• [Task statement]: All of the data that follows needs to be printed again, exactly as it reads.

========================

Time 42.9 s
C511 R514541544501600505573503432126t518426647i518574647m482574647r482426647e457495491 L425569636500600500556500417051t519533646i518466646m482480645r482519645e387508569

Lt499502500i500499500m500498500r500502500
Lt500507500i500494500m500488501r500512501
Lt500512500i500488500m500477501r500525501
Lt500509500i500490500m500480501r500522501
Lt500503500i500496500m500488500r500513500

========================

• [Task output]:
Time 42.9 s
C511 R514541544501600505573503432126t518426647i518574647m482574647r482426647e457495491 L425569636500600500556500417051t519533646i518466646m482480645r482519645e387508569

Lt499502500i500499500m500498500r500502500
Lt500507500i500494500m500488501r500512501
Lt500512500i500488500m500477501r500525501
Lt500509500i500490500m500480501r500522501
Lt500503500i500496500m500488500r500513500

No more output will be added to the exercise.